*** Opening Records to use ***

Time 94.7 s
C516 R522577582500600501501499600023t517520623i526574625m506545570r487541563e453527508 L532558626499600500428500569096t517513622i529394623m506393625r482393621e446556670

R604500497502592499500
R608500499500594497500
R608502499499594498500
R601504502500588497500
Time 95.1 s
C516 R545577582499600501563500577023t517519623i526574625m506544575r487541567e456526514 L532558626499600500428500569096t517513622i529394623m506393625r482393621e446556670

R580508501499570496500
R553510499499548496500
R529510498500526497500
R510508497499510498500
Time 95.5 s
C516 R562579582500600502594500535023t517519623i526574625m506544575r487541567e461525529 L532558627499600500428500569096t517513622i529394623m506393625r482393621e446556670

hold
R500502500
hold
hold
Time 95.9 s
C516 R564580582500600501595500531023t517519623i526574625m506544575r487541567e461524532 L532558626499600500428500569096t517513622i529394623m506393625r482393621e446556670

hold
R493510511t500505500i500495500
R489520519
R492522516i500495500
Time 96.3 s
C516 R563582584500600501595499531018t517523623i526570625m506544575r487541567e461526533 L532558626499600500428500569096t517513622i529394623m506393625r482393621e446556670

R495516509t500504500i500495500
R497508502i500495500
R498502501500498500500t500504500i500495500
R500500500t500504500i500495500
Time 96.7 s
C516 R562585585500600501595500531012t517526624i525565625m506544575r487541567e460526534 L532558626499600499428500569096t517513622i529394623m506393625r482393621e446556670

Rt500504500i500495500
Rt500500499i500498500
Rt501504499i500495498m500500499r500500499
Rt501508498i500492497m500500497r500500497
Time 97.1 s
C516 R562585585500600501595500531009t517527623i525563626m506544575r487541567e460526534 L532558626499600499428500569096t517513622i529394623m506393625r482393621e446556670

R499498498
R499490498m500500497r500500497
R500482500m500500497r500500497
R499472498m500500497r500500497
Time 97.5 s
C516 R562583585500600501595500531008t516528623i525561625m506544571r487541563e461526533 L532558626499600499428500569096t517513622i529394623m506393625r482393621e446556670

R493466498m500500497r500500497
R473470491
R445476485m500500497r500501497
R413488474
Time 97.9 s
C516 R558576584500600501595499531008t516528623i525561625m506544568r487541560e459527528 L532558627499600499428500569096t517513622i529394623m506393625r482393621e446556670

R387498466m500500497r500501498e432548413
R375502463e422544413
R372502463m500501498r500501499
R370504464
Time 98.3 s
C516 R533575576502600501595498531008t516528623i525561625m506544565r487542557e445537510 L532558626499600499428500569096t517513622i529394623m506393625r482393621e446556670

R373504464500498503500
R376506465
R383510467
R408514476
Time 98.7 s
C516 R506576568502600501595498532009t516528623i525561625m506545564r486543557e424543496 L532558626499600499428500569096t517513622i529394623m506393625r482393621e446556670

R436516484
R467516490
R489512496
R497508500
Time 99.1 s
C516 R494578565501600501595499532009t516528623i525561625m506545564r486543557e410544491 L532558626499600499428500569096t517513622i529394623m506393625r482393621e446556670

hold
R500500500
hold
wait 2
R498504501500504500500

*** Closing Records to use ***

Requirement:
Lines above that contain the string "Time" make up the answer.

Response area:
Time 94.7 s
Time 95.1 s
Time 95.5 s
Time 95.9 s
Time 96.3 s
Time 96.7 s
Time 97.1 s
Time 97.5 s
Time 97.9 s
Time 98.3 s
Time 98.7 s
Time 99.1 s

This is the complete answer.